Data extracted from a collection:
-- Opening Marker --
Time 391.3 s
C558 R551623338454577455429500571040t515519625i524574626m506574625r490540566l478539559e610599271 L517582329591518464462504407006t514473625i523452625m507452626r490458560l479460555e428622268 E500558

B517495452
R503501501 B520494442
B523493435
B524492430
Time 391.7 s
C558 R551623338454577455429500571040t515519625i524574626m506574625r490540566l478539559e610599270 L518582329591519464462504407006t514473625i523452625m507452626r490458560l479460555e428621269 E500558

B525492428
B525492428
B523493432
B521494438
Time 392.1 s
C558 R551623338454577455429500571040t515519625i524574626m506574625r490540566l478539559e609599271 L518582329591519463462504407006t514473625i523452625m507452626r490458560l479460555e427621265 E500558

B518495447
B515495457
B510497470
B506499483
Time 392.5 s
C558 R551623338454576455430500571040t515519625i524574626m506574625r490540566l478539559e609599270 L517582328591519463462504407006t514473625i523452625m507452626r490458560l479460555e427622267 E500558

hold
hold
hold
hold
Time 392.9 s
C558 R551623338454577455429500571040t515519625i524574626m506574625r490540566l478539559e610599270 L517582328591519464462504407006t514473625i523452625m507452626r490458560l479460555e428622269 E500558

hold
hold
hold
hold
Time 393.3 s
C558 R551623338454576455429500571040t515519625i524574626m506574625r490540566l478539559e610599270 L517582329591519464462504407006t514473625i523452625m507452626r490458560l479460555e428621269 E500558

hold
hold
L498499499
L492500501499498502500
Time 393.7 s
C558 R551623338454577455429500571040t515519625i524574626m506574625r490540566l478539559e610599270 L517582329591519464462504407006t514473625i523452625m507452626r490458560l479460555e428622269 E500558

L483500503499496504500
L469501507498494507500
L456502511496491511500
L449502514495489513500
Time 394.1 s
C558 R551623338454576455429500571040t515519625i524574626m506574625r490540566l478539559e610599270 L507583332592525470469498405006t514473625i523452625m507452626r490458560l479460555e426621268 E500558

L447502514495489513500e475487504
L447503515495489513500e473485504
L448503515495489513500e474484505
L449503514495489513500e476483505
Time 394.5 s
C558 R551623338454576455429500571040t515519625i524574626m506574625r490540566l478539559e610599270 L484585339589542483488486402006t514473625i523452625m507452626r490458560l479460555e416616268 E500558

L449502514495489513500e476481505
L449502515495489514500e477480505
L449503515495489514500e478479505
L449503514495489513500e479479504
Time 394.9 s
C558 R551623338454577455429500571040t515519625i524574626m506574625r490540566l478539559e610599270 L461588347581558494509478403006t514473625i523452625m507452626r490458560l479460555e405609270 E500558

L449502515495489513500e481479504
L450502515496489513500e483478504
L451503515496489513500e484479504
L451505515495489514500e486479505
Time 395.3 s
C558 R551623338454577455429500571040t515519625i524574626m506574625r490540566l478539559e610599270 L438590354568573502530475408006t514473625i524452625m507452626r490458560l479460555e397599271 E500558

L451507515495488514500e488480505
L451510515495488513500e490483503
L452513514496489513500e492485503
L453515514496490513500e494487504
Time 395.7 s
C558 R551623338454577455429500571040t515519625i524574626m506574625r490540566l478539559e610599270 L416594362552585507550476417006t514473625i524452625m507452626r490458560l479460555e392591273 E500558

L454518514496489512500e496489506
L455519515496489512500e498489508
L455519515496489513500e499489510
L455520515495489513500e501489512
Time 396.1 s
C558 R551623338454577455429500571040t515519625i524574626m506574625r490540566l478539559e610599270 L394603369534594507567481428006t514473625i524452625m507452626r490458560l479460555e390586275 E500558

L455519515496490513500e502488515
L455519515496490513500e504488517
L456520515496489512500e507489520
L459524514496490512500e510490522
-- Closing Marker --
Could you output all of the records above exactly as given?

Time 391.3 s
C558 R551623338454577455429500571040t515519625i524574626m506574625r490540566l478539559e610599271 L517582329591518464462504407006t514473625i523452625m507452626r490458560l479460555e428622268 E500558

B517495452
R503501501 B520494442
B523493435
B524492430
Time 391.7 s
C558 R551623338454577455429500571040t515519625i524574626m506574625r490540566l478539559e610599270 L518582329591519464462504407006t514473625i523452625m507452626r490458560l479460555e428621269 E500558

B525492428
B525492428
B523493432
B521494438
Time 392.1 s
C558 R551623338454577455429500571040t515519625i524574626m506574625r490540566l478539559e609599271 L518582329591519463462504407006t514473625i523452625m507452626r490458560l479460555e427621265 E500558

B518495447
B515495457
B510497470
B506499483
Time 392.5 s
C558 R551623338454576455430500571040t515519625i524574626m506574625r490540566l478539559e609599270 L517582328591519463462504407006t514473625i523452625m507452626r490458560l479460555e427622267 E500558

hold
hold
hold
hold
Time 392.9 s
C558 R551623338454577455429500571040t515519625i524574626m506574625r490540566l478539559e610599270 L517582328591519464462504407006t514473625i523452625m507452626r490458560l479460555e428622269 E500558

hold
hold
hold
hold
Time 393.3 s
C558 R551623338454576455429500571040t515519625i524574626m506574625r490540566l478539559e610599270 L517582329591519464462504407006t514473625i523452625m507452626r490458560l479460555e428621269 E500558

hold
hold
L498499499
L492500501499498502500
Time 393.7 s
C558 R551623338454577455429500571040t515519625i524574626m506574625r490540566l478539559e610599270 L517582329591519464462504407006t514473625i523452625m507452626r490458560l479460555e428622269 E500558

L483500503499496504500
L469501507498494507500
L456502511496491511500
L449502514495489513500
Time 394.1 s
C558 R551623338454576455429500571040t515519625i524574626m506574625r490540566l478539559e610599270 L507583332592525470469498405006t514473625i523452625m507452626r490458560l479460555e426621268 E500558

L447502514495489513500e475487504
L447503515495489513500e473485504
L448503515495489513500e474484505
L449503514495489513500e476483505
Time 394.5 s
C558 R551623338454576455429500571040t515519625i524574626m506574625r490540566l478539559e610599270 L484585339589542483488486402006t514473625i523452625m507452626r490458560l479460555e416616268 E500558

L449502514495489513500e476481505
L449502515495489514500e477480505
L449503515495489514500e478479505
L449503514495489513500e479479504
Time 394.9 s
C558 R551623338454577455429500571040t515519625i524574626m506574625r490540566l478539559e610599270 L461588347581558494509478403006t514473625i523452625m507452626r490458560l479460555e405609270 E500558

L449502515495489513500e481479504
L450502515496489513500e483478504
L451503515496489513500e484479504
L451505515495489514500e486479505
Time 395.3 s
C558 R551623338454577455429500571040t515519625i524574626m506574625r490540566l478539559e610599270 L438590354568573502530475408006t514473625i524452625m507452626r490458560l479460555e397599271 E500558

L451507515495488514500e488480505
L451510515495488513500e490483503
L452513514496489513500e492485503
L453515514496490513500e494487504
Time 395.7 s
C558 R551623338454577455429500571040t515519625i524574626m506574625r490540566l478539559e610599270 L416594362552585507550476417006t514473625i524452625m507452626r490458560l479460555e392591273 E500558

L454518514496489512500e496489506
L455519515496489512500e498489508
L455519515496489513500e499489510
L455520515495489513500e501489512
Time 396.1 s
C558 R551623338454577455429500571040t515519625i524574626m506574625r490540566l478539559e610599270 L394603369534594507567481428006t514473625i524452625m507452626r490458560l479460555e390586275 E500558

L455519515496490513500e502488515
L455519515496490513500e504488517
L456520515496489512500e507489520
L459524514496490512500e510490522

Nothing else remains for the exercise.